Twintig jaar Rotterdamwet heeft leefbaarheid niet vergroot
ANALYSE - door André Ouwehand en Wenda Doff
Bijna twee decennia lang probeert Rotterdam in bepaalde wijken de instroom van woningenzoekenden met een uitkering wettelijk in te dammen om de leefbaarheid te vergroten. Tevergeefs. Vanaf volgend jaar is artikel 8 van de Rotterdamwet niet langer van toepassing in Rotterdam. Een grote groep woningzoekenden heeft daar echter weinig baat bij.
Twintig jaar geleden pleitte Pim Fortuyn voor ingrijpende maatregelen om de bevolkingssamenstelling van Rotterdam te wijzigen, omdat volgens hem de meerderheid zou bestaan uit mensen van vreemde herkomst. ‘Dat is te veel. De stad hoort in evenwicht te zijn.’ Zijn pleidooi vond vrij massaal gehoor, ook in de politiek.
Van experiment tot wet
Naar aanleiding van de bevolkingsprognose uit 2003, waarin een groei van het aandeel bewoners met een migratieachtergrond werd voorspeld, vond de toenmalige Rotterdamse deelgemeente-portefeuillehouder in Charlois Dominic Schrijer dat er ingegrepen moest worden in de instroom van bepaalde groepen in bepaalde delen van de stad.
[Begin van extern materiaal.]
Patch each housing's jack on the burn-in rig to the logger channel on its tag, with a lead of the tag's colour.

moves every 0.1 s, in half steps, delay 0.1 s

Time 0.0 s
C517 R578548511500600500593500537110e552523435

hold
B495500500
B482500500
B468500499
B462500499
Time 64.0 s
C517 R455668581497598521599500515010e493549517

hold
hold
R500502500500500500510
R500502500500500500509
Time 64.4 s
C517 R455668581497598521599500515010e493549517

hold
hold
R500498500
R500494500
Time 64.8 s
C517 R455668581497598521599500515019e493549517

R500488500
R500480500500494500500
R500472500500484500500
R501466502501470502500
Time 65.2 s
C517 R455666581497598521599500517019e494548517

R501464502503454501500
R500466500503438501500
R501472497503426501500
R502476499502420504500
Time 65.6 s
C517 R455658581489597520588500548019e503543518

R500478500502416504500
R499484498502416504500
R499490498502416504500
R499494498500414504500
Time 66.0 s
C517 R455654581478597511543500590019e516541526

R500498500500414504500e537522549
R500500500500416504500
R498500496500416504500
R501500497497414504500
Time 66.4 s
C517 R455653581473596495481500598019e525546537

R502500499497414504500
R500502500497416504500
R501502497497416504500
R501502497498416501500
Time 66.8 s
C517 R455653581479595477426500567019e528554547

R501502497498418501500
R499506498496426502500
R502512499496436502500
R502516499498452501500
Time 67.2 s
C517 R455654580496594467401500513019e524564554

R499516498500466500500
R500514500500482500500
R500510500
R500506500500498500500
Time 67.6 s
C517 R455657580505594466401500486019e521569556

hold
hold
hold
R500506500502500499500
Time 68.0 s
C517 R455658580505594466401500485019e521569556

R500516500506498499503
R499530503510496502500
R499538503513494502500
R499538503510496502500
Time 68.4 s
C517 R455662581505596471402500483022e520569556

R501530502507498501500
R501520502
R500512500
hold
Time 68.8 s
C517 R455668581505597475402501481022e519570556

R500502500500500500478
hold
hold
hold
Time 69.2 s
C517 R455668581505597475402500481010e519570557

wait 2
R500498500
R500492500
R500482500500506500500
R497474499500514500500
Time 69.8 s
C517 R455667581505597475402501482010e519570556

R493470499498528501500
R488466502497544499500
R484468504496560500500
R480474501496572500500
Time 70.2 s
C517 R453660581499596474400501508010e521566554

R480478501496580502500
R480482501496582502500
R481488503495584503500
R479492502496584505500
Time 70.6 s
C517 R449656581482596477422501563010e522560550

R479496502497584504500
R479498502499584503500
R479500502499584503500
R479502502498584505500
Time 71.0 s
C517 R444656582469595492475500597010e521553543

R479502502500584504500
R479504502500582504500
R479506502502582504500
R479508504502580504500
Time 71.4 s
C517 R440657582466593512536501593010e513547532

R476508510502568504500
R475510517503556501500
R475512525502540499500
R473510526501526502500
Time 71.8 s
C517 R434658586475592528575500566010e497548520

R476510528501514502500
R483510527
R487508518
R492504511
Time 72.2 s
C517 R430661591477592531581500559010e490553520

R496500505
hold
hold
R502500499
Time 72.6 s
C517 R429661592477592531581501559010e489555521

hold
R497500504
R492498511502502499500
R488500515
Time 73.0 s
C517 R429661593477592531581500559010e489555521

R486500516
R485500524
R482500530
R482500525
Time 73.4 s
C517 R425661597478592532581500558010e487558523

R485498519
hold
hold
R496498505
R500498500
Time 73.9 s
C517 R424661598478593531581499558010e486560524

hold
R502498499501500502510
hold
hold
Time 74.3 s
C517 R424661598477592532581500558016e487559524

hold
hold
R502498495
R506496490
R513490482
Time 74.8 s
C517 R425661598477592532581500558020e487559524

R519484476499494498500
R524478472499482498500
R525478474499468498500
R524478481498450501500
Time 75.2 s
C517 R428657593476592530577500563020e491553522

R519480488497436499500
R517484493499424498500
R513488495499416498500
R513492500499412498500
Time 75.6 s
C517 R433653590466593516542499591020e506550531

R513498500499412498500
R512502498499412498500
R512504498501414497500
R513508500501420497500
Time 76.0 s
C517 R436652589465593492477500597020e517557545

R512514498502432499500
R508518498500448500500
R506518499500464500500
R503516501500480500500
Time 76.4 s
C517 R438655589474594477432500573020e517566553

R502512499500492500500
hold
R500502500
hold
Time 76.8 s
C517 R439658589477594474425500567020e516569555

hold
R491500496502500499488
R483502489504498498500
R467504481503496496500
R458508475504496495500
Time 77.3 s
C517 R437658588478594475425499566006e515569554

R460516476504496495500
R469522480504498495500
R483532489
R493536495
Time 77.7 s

In de toen en later afgekondigde maatregelen is afkomst of etniciteit nooit expliciet het criterium geweest, indirect wel.
Een van de maatregelen was het invoeren van een selectief vestigingsbeleid door in sommige gebieden het criterium ‘inkomen uit werk’ in te voeren. Daarvoor moest de Huisvestingswet gewijzigd worden. In 2004 erkende het Kabinet de ‘buitenmaatsheid’ van de problemen in Rotterdam en stond het de gemeente Rotterdam toe te experimenteren met selectieve toewijzing. Ondertussen werkte het Rijk aan de opstelling van de Wet bijzondere maatregelen grootstedelijke problematiek (Wbmgp) beter bekend als de Rotterdamwet. Deze werd op 1 januari 2006 van kracht.